You don't know how often people ask me why do I even care to be here after being banned for 5 years. It's a perfectly valid thought.

My reason for leaving is I don't have pure intentions to begin with and it feels like I don't have anything here.

I changed in the sense of, I can control my rage and not explode on people. But everything else regarding me didn't. I'm only here, because I saw it as some sort of satisfaction? Like knowing no matter how messed up my history was even I could come back. And that's what happened.

Originally I was supposed to come back and never open this site again. Because people are right I genuinely don't care about it. Yes shocker someone who was banned for 5 years doesn't care about the site. Now I was under the impression my name has been almost lost to time. So when @Crabwhale got me unbanned I was skeptical of how ppl would react. I only stayed, because of the overwhelming love I got upon my return. I got so much love it started to
get annoying. That's a good thing yes. So I felt some need to idk be active.

I also felt some obligation to Promestein to keep myself in check and show I have improved. I'm sure @Arc7Kuroi and @RandomGuy2345 remember all the times I told them I'm trying not to roast people. The fact I have not is proof I have gotten better but part of me thought I respect prom that much to where I'm willing to not go that route.

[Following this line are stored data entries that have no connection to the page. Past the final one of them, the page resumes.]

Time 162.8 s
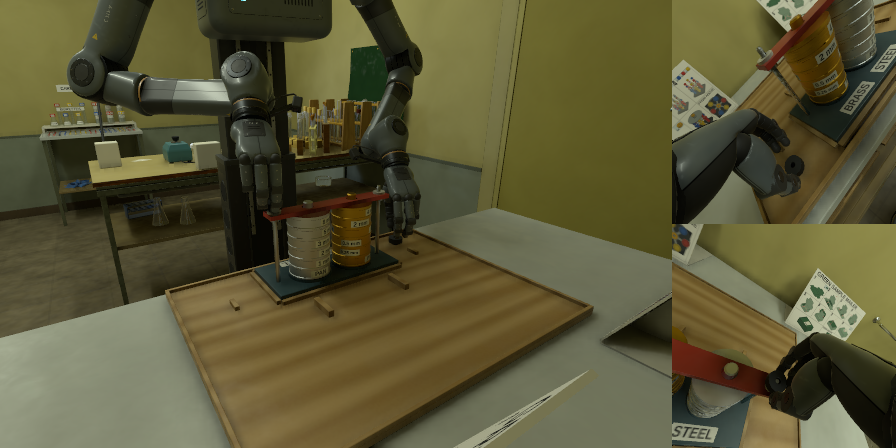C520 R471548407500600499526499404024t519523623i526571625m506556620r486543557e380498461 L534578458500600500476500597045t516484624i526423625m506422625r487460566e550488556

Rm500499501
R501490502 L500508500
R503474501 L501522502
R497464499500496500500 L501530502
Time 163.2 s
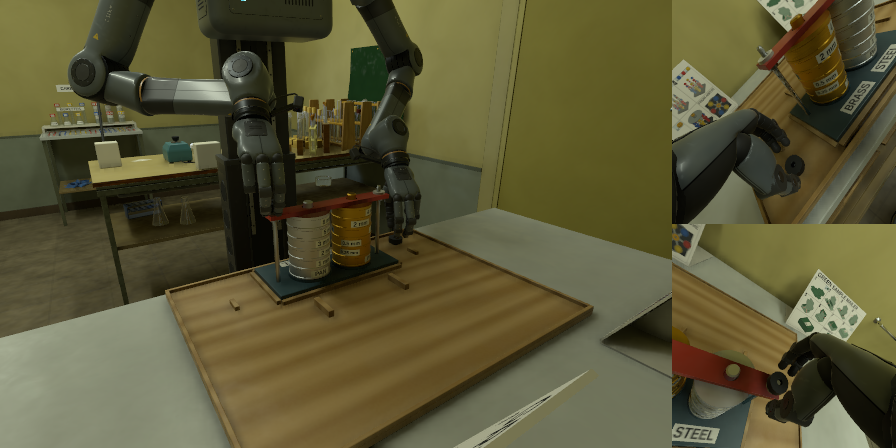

I am still snarky, I am still egotistical, and in general I'm not a good person. Now the last time I wanted to quit the wiki I posted a thread roasting the entire site and turned around and got myself permabanned. I'm not doing that this time.

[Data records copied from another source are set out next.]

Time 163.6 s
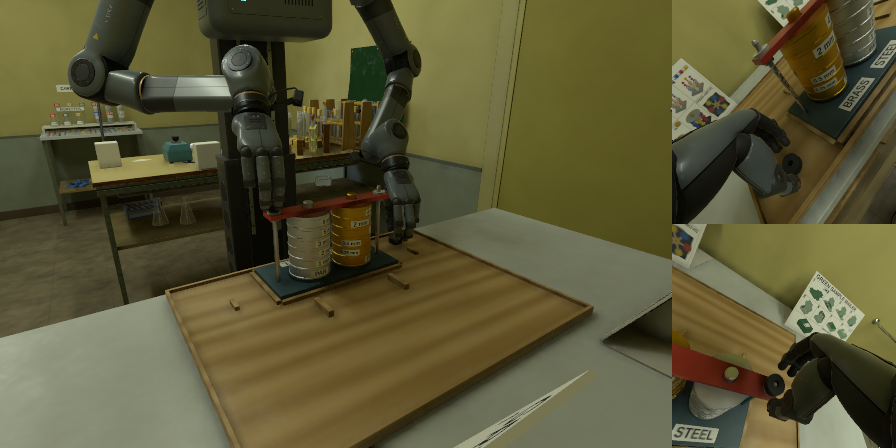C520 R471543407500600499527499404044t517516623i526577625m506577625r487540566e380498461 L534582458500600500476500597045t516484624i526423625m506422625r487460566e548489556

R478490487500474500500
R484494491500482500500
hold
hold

I don't even use the regular site of vsb. Only the forum. I was an infamous bleach wanker and now I don't even care about their statistics. Just goes to show the drive ain't there.

All I do is talk about the old days, the old everything basically. Yes my last post was me instigating drama and I apologize. I am not a good person. All I care about is attention attention attention. Drama drama drama.

Im bored man. I been here a long time. And I have also been gone from here a long time. Long enough to see your staff today go from blue names to admins and bureaucrats. I got better but I'm still a bad person. Anyway met some cool people out of this at least. Not gunna ask for me to be banned again, I'm merely gunna stop using the site.

The old ways are gone, the era of toxicity I'm ashamed to admit I prefer that. But the new age has got me introduced to some cool people. Much love to y'all. I never wanted to be here. I only wanted to see if the impossible was possible and it was. It was only the love that made me feel forced to stay. Anyway I'll still be contactable on discord and I'm on Azontr's server. Self proclaimed queen no more. Adios
 
Noooooo who’s gonna wank byakuya now. Well don’t feel too bad about yourself since admitting and owning up to your bad traits and wrongdoings is still a hell of a development in one’s character. Catch you around on discord then.
 
Here lies Raven. She died as she lived: seeking attention.
 
This is so sad, Despacito, play "Number 1 Bleach: Thousand Year Blood War arc Version".

For what its worth, your presence will be missed. People will grow out of things, no matter how much we love them, so leaving things behind amicably is the textbood definition of a "Good End".

I feel for the next quarter of your life (Be it different online communities) that you will haunt now though. God bless their soul.
 
Last time we talked on your wall you seemed to have faced tremendous issues with your actual life. It’s honestly necessary for all of us to leave the internet at some point. Farewell, Raven, best of luck for you~ ❤️🙏
 
Well, this the first time I've seen someone leave. The Bleach general discussion thread will be a lot more boring.